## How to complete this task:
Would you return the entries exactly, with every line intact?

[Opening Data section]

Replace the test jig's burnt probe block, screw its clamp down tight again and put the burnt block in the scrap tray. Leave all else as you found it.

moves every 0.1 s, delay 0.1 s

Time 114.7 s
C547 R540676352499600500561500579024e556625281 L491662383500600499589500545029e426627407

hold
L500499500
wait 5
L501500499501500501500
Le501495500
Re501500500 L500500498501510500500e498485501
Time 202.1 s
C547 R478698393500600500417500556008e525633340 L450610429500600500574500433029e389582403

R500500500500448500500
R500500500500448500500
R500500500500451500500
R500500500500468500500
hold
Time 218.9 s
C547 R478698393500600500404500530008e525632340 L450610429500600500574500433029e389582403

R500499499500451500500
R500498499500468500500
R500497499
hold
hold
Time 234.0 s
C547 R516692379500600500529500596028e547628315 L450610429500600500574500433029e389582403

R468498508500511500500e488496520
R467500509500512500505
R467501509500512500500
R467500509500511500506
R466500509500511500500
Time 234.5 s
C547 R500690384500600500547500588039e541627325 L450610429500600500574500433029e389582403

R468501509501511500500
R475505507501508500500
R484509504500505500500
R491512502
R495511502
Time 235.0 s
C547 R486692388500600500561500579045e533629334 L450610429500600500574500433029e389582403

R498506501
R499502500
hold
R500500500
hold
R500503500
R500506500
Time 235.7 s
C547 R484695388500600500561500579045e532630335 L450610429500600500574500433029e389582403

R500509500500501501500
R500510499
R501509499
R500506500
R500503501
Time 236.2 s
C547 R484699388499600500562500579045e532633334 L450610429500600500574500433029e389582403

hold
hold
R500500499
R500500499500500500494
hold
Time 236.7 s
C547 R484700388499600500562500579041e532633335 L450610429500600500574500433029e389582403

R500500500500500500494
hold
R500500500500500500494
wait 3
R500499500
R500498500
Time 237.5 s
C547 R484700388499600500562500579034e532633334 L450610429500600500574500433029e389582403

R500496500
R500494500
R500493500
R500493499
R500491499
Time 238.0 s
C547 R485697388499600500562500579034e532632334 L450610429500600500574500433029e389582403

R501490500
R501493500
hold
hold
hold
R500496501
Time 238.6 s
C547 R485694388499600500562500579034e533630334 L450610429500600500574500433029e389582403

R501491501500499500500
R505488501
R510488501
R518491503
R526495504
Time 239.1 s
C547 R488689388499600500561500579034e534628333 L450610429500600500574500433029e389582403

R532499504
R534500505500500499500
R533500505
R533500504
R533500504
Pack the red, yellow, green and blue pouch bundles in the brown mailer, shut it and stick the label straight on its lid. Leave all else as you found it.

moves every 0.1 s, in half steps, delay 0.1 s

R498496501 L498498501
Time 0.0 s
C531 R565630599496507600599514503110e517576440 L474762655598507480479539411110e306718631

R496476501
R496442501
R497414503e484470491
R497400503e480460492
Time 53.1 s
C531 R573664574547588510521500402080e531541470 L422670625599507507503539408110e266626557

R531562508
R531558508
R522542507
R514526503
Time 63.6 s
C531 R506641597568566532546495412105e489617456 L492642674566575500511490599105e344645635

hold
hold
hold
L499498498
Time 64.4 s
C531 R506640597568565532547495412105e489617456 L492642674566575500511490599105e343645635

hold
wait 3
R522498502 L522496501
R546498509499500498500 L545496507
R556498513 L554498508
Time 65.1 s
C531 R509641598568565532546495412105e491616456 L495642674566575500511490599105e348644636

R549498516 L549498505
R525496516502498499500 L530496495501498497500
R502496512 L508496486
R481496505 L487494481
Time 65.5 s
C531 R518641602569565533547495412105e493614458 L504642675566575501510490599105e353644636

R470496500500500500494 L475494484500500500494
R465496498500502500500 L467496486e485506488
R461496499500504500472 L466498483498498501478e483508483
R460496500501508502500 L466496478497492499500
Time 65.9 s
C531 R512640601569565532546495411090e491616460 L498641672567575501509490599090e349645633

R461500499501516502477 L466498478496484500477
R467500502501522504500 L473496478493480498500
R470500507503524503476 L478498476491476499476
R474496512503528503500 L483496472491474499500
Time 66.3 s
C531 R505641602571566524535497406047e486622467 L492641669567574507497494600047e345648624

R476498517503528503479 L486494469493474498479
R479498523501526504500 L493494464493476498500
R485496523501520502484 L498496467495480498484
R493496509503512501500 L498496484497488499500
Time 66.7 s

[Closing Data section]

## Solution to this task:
Replace the test jig's burnt probe block, screw its clamp down tight again and put the burnt block in the scrap tray. Leave all else as you found it.

moves every 0.1 s, delay 0.1 s

Time 114.7 s
C547 R540676352499600500561500579024e556625281 L491662383500600499589500545029e426627407

hold
L500499500
wait 5
L501500499501500501500
Le501495500
Re501500500 L500500498501510500500e498485501
Time 202.1 s
C547 R478698393500600500417500556008e525633340 L450610429500600500574500433029e389582403

R500500500500448500500
R500500500500448500500
R500500500500451500500
R500500500500468500500
hold
Time 218.9 s
C547 R478698393500600500404500530008e525632340 L450610429500600500574500433029e389582403

R500499499500451500500
R500498499500468500500
R500497499
hold
hold
Time 234.0 s
C547 R516692379500600500529500596028e547628315 L450610429500600500574500433029e389582403

R468498508500511500500e488496520
R467500509500512500505
R467501509500512500500
R467500509500511500506
R466500509500511500500
Time 234.5 s
C547 R500690384500600500547500588039e541627325 L450610429500600500574500433029e389582403

R468501509501511500500
R475505507501508500500
R484509504500505500500
R491512502
R495511502
Time 235.0 s
C547 R486692388500600500561500579045e533629334 L450610429500600500574500433029e389582403

R498506501
R499502500
hold
R500500500
hold
R500503500
R500506500
Time 235.7 s
C547 R484695388500600500561500579045e532630335 L450610429500600500574500433029e389582403

R500509500500501501500
R500510499
R501509499
R500506500
R500503501
Time 236.2 s
C547 R484699388499600500562500579045e532633334 L450610429500600500574500433029e389582403

hold
hold
R500500499
R500500499500500500494
hold
Time 236.7 s
C547 R484700388499600500562500579041e532633335 L450610429500600500574500433029e389582403

R500500500500500500494
hold
R500500500500500500494
wait 3
R500499500
R500498500
Time 237.5 s
C547 R484700388499600500562500579034e532633334 L450610429500600500574500433029e389582403

R500496500
R500494500
R500493500
R500493499
R500491499
Time 238.0 s
C547 R485697388499600500562500579034e532632334 L450610429500600500574500433029e389582403

R501490500
R501493500
hold
hold
hold
R500496501
Time 238.6 s
C547 R485694388499600500562500579034e533630334 L450610429500600500574500433029e389582403

R501491501500499500500
R505488501
R510488501
R518491503
R526495504
Time 239.1 s
C547 R488689388499600500561500579034e534628333 L450610429500600500574500433029e389582403

R532499504
R534500505500500499500
R533500505
R533500504
R533500504
Pack the red, yellow, green and blue pouch bundles in the brown mailer, shut it and stick the label straight on its lid. Leave all else as you found it.

moves every 0.1 s, in half steps, delay 0.1 s

R498496501 L498498501
Time 0.0 s
C531 R565630599496507600599514503110e517576440 L474762655598507480479539411110e306718631

R496476501
R496442501
R497414503e484470491
R497400503e480460492
Time 53.1 s
C531 R573664574547588510521500402080e531541470 L422670625599507507503539408110e266626557

R531562508
R531558508
R522542507
R514526503
Time 63.6 s
C531 R506641597568566532546495412105e489617456 L492642674566575500511490599105e344645635

hold
hold
hold
L499498498
Time 64.4 s
C531 R506640597568565532547495412105e489617456 L492642674566575500511490599105e343645635

hold
wait 3
R522498502 L522496501
R546498509499500498500 L545496507
R556498513 L554498508
Time 65.1 s
C531 R509641598568565532546495412105e491616456 L495642674566575500511490599105e348644636

R549498516 L549498505
R525496516502498499500 L530496495501498497500
R502496512 L508496486
R481496505 L487494481
Time 65.5 s
C531 R518641602569565533547495412105e493614458 L504642675566575501510490599105e353644636

R470496500500500500494 L475494484500500500494
R465496498500502500500 L467496486e485506488
R461496499500504500472 L466498483498498501478e483508483
R460496500501508502500 L466496478497492499500
Time 65.9 s
C531 R512640601569565532546495411090e491616460 L498641672567575501509490599090e349645633

R461500499501516502477 L466498478496484500477
R467500502501522504500 L473496478493480498500
R470500507503524503476 L478498476491476499476
R474496512503528503500 L483496472491474499500
Time 66.3 s
C531 R505641602571566524535497406047e486622467 L492641669567574507497494600047e345648624

R476498517503528503479 L486494469493474498479
R479498523501526504500 L493494464493476498500
R485496523501520502484 L498496467495480498484
R493496509503512501500 L498496484497488499500
Time 66.7 s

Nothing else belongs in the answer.